In his letter to the judge, D’Souza said, “I cannot believe how stupid I was, how careless, and how irresponsible…I took a short-cut, knowing that there was a campaign limit and trying to get around the limit. This should not have happened, and I am ashamed and contrite that it did.” But that stands in stark contrast to what he said when he was indicted, which was that he’s being selectively prosecuted and that he shouldn’t be held accountable because he had no criminal intent.
“Normally, when you charge somebody with a serious crime, in this case two counts of a felony with a maximum of seven years in prison, there has to be malevolent intent, you have to be trying to do something bad,” D’Souza explained.

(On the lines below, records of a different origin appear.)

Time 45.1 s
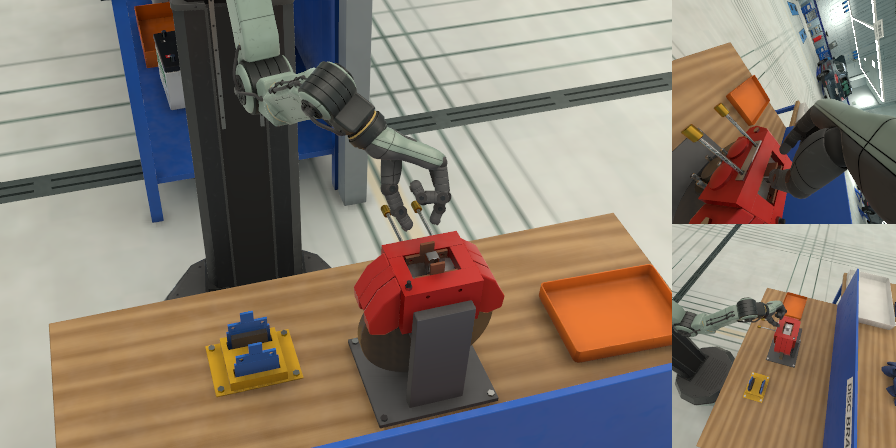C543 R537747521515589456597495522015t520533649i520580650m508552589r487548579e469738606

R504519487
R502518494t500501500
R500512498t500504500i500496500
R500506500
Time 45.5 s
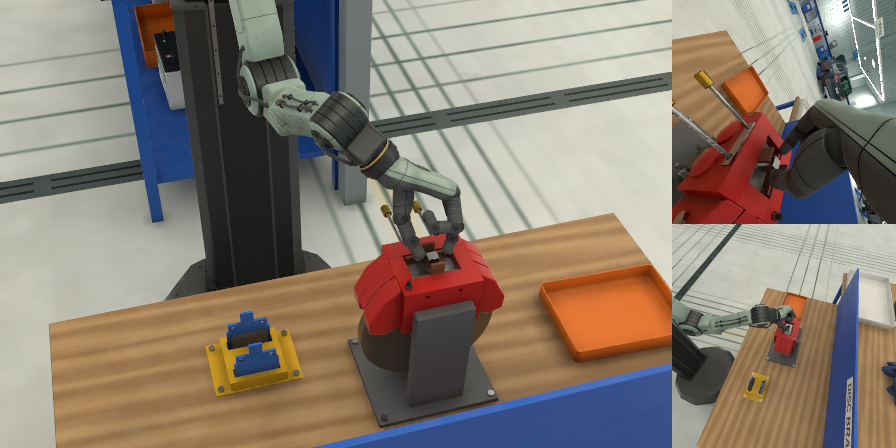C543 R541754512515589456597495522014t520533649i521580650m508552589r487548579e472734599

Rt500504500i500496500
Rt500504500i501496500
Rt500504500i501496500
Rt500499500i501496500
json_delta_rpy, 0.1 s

“In this particular case, they are saying I transcended the campaign limit by $20,000, but even they admit that the motive of doing this is to help a long-time friend, a college classmate of mine, Wendy Long, who is running an uphill campaign for the Senate in New York. But they’re not alleging that I did this with a view to getting an appointment, or quid-pro-quo. I’m not a professional bundler in any way. This was, even if what they say was true, not normally the kind of thing for which you engage in this type of heavy-handed prosecution. It is unusual.”
In fact, he kept up the claim of selective prosecution even after he pleaded guilty and even after the judge ruled against him in trying to make that argument, saying that he had no evidence for it. Here he is in an interview with Steve Malzberg after he pleaded guilty:
Well, uh, from the beginning of this case when the um, uh, the prosecution and I appeared in court, I said that I did exceed the limits of the campaign finance laws. So not from the beginning did I maintain, uh, that I did not exceed them. The case revolved really on 2 points. Uh, one is the issue of selective prosecution. In other words, is it the case that I was being selectively or excessively prosecuted for something that normally doesn’t get this kind of treatment. Remember Steve that this is a case involving no corruption whatsoever. Uh, I gave $20,000 dollars to a longtime college friend who was running for the Senate, and I wasn’t trying to get anything out of it. I just saw that her campaign was flailing. She was flailing, I was trying to help her, and I did it in the wrong way. So I admitted that I did that from the very beginning. The second issue was my intent: did I intend to commit a crime? Did I intend to break the law? What really changed in the case is that the Judge ruled that the selective prosecution issue could not be, could not be introduced in court. Uh, and second, he defined intent in a quite narrow way that made it almost impossible for me to launch a defense based on that. So, those were the things that changed. It wasn’t that I had one story at the beginning, another story at the end.
The issues in this case have been the same from the very beginning.
He said virtually identical things on Fox News the day he pleaded guilty. So to the judge, he’s incredibly sorry and ashamed of what he did and admits that he knew that what he was doing was criminal. But in the right wing media, he’s being selectively prosecuted and he never had any criminal intent. And it’s not a big deal anyway. See, that pretty much negates all that talk of contrition and shame. And the judge isn’t likely to let him get away with this.